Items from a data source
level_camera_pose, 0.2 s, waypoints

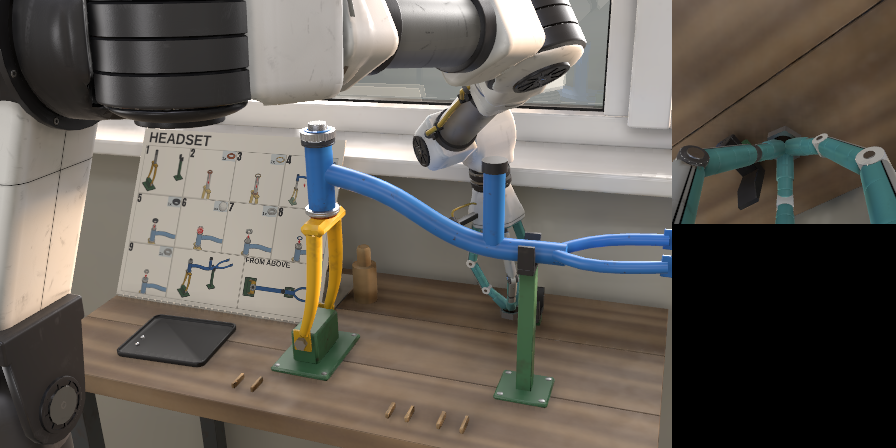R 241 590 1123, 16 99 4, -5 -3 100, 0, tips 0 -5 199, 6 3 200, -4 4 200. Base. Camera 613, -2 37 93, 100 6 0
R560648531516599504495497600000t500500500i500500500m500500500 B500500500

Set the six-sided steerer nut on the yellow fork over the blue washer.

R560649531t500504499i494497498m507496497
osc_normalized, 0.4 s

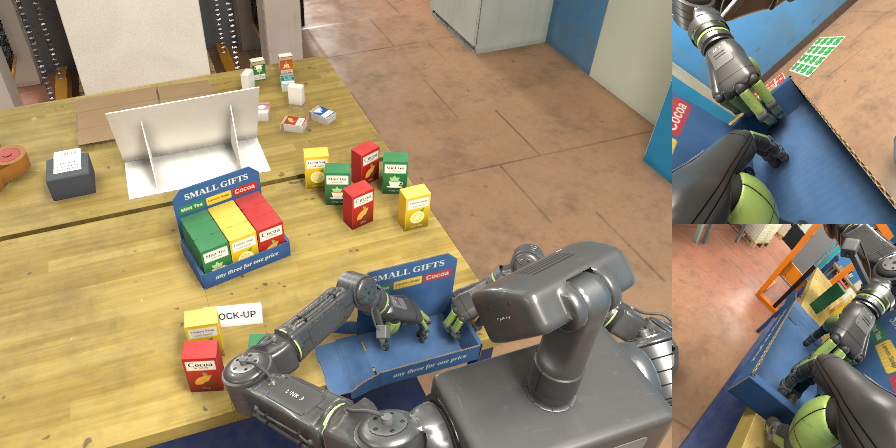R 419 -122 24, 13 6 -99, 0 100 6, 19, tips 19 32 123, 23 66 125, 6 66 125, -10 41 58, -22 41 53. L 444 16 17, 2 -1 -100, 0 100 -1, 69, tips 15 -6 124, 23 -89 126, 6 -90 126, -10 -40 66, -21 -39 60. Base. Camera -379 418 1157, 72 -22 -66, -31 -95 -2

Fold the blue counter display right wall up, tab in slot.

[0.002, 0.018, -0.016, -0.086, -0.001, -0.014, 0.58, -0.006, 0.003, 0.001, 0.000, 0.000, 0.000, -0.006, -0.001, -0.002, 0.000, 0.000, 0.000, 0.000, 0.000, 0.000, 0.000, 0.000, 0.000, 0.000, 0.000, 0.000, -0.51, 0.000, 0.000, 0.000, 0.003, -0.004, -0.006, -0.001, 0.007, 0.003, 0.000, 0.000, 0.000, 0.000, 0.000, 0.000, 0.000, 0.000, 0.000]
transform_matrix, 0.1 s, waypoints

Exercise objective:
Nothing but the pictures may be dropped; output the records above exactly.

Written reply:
level_camera_pose, 0.2 s, waypoints

R 241 590 1123, 16 99 4, -5 -3 100, 0, tips 0 -5 199, 6 3 200, -4 4 200. Base. Camera 613, -2 37 93, 100 6 0
R560648531516599504495497600000t500500500i500500500m500500500 B500500500

Set the six-sided steerer nut on the yellow fork over the blue washer.

R560649531t500504499i494497498m507496497
osc_normalized, 0.4 s

R 419 -122 24, 13 6 -99, 0 100 6, 19, tips 19 32 123, 23 66 125, 6 66 125, -10 41 58, -22 41 53. L 444 16 17, 2 -1 -100, 0 100 -1, 69, tips 15 -6 124, 23 -89 126, 6 -90 126, -10 -40 66, -21 -39 60. Base. Camera -379 418 1157, 72 -22 -66, -31 -95 -2

Fold the blue counter display right wall up, tab in slot.

[0.002, 0.018, -0.016, -0.086, -0.001, -0.014, 0.58, -0.006, 0.003, 0.001, 0.000, 0.000, 0.000, -0.006, -0.001, -0.002, 0.000, 0.000, 0.000, 0.000, 0.000, 0.000, 0.000, 0.000, 0.000, 0.000, 0.000, 0.000, -0.51, 0.000, 0.000, 0.000, 0.003, -0.004, -0.006, -0.001, 0.007, 0.003, 0.000, 0.000, 0.000, 0.000, 0.000, 0.000, 0.000, 0.000, 0.000]
transform_matrix, 0.1 s, waypoints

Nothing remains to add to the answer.